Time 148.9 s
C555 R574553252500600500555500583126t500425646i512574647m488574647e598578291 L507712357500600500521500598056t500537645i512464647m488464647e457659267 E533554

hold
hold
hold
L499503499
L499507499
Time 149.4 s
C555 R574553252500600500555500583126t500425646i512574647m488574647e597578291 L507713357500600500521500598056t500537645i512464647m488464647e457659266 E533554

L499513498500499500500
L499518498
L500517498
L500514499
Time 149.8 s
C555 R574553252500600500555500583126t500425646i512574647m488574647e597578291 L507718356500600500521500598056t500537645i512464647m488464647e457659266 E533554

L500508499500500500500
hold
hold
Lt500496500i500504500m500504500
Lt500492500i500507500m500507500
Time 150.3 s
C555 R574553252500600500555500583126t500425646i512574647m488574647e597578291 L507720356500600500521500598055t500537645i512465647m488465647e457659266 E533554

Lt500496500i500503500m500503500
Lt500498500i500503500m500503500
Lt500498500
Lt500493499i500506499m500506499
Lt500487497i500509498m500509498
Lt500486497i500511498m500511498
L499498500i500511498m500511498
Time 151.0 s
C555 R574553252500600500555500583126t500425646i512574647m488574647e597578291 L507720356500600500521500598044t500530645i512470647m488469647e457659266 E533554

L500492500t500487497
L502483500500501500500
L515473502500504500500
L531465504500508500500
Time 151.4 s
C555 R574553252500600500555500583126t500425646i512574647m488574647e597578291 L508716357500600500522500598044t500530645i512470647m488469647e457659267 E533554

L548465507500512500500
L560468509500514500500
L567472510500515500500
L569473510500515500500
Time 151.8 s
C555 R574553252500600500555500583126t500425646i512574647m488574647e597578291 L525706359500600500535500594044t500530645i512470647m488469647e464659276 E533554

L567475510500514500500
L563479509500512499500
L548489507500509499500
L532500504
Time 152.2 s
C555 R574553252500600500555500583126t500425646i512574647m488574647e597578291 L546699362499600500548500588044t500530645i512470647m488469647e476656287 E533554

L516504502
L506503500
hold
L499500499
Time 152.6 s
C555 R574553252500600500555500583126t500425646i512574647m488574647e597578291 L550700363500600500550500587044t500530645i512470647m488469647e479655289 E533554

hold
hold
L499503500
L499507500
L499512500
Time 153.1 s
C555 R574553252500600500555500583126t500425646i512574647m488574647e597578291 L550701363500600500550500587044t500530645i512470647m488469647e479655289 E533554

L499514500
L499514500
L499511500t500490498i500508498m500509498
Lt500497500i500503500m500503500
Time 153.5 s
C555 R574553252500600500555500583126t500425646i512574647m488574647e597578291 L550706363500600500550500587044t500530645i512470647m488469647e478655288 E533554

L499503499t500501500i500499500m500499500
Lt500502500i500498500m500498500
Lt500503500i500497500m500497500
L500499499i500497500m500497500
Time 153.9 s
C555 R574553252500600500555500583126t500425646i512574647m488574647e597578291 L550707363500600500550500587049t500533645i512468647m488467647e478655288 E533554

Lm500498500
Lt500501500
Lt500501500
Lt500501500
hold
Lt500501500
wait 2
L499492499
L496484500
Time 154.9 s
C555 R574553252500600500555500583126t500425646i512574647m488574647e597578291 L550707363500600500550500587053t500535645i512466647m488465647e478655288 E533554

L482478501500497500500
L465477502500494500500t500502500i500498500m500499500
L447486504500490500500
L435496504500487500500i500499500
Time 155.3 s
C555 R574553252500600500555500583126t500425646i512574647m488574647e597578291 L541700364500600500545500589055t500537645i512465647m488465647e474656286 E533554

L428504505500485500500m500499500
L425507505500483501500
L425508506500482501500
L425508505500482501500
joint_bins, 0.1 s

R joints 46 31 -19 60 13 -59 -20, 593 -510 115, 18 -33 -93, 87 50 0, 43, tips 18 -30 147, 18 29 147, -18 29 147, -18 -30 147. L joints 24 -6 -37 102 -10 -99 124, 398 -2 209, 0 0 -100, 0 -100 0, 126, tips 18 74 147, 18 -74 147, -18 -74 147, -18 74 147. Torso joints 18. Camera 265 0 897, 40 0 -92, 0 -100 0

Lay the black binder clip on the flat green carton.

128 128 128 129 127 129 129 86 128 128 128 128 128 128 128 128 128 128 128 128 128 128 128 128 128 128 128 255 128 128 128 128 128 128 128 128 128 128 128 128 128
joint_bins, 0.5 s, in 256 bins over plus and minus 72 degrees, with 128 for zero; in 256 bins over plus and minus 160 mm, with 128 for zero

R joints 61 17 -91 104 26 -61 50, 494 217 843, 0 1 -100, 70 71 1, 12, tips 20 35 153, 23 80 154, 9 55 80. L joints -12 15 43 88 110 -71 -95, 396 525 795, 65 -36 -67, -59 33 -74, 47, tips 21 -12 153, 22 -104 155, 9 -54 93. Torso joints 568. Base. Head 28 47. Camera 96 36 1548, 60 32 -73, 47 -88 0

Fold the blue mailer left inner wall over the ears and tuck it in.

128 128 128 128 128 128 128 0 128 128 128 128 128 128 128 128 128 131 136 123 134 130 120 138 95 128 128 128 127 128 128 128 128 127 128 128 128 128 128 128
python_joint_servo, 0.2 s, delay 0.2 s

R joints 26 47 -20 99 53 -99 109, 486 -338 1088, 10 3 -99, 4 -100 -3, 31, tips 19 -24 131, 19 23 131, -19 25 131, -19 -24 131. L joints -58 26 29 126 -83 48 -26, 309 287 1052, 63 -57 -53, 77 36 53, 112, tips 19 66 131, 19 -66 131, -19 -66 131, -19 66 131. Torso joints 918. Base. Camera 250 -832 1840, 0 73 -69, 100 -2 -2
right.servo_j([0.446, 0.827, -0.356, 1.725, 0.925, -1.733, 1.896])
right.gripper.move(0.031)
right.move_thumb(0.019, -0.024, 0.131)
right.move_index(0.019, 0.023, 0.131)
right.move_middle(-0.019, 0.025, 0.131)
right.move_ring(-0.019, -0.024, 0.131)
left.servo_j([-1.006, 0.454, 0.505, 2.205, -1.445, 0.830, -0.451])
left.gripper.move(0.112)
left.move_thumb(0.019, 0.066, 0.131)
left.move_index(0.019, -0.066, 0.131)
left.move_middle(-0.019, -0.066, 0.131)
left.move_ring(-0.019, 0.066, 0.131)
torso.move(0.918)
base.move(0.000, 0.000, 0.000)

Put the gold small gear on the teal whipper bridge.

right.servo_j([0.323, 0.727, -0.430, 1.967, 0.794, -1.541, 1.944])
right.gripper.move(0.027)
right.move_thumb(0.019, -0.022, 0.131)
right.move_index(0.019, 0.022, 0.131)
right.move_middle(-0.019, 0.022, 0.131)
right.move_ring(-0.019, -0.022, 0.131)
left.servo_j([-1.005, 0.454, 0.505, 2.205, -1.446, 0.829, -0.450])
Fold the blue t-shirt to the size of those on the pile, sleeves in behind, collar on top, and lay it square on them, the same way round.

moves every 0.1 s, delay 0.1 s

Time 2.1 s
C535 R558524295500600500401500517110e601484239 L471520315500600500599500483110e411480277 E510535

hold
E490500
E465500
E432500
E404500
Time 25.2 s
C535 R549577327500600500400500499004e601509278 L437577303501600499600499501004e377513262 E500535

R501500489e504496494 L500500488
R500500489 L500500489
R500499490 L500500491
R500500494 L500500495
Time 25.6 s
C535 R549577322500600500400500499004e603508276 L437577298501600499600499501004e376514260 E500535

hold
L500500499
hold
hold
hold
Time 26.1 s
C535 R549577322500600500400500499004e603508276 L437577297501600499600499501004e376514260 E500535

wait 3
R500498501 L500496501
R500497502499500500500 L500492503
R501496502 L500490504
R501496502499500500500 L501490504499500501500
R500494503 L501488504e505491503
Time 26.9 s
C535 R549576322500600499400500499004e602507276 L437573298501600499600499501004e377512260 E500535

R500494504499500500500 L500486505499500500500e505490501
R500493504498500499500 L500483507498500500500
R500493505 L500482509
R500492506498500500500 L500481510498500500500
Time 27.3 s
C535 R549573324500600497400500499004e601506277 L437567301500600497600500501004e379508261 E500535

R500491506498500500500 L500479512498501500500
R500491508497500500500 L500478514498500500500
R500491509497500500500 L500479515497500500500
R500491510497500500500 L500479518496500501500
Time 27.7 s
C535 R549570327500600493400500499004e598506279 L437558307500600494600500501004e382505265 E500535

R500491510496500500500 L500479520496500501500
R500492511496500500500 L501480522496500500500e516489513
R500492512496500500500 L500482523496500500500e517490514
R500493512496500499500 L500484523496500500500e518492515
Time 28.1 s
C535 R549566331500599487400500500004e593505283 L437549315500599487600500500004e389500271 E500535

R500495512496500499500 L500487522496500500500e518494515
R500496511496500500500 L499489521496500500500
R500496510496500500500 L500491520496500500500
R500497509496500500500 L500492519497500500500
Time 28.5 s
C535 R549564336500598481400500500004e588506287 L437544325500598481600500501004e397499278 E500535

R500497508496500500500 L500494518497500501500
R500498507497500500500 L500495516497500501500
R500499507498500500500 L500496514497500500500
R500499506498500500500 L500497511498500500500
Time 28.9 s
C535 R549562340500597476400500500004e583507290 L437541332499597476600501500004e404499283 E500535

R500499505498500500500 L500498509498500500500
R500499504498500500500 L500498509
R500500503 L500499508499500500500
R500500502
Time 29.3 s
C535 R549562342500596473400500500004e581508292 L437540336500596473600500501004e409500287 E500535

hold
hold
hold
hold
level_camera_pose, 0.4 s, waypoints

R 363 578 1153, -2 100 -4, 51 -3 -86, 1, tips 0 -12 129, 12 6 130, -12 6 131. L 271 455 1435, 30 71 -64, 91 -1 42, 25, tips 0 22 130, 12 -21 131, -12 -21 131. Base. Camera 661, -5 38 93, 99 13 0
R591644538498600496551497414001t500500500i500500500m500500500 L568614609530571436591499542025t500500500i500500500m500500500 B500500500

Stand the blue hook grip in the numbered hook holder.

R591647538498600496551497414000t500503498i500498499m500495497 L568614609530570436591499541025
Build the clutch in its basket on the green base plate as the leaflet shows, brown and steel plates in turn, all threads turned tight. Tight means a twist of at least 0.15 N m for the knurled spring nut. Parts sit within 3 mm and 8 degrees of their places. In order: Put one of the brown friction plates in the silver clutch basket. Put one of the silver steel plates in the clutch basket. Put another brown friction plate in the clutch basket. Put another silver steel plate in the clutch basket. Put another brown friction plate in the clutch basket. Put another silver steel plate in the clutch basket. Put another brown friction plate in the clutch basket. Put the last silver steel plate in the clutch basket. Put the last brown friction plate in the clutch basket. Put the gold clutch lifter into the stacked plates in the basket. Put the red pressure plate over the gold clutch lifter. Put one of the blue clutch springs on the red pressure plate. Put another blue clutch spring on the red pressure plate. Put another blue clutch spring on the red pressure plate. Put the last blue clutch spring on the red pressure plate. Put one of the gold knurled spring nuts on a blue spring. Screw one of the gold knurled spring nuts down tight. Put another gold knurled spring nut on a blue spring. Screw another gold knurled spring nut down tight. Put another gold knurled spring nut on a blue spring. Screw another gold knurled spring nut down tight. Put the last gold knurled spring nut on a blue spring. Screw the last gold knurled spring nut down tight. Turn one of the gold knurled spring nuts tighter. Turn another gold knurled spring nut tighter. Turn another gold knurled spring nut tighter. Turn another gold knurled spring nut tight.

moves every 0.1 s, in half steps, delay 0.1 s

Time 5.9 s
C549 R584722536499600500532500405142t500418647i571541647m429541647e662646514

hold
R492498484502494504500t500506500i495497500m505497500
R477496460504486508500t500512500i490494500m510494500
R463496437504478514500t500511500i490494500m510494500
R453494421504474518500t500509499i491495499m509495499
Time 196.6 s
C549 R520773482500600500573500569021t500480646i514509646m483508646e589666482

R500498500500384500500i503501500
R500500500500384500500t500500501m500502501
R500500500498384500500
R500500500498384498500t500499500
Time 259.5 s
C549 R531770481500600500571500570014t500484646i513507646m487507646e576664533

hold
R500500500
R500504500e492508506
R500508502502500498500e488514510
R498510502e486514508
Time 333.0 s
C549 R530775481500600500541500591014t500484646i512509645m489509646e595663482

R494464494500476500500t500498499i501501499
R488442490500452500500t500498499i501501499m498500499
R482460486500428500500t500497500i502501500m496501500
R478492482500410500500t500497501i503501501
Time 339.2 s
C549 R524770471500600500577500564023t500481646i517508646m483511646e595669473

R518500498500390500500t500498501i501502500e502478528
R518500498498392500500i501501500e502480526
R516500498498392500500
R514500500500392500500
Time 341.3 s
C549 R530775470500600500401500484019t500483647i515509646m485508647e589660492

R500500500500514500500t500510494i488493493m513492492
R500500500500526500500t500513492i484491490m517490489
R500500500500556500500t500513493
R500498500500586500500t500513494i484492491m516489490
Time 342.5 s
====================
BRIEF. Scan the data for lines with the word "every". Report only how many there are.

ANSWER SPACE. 2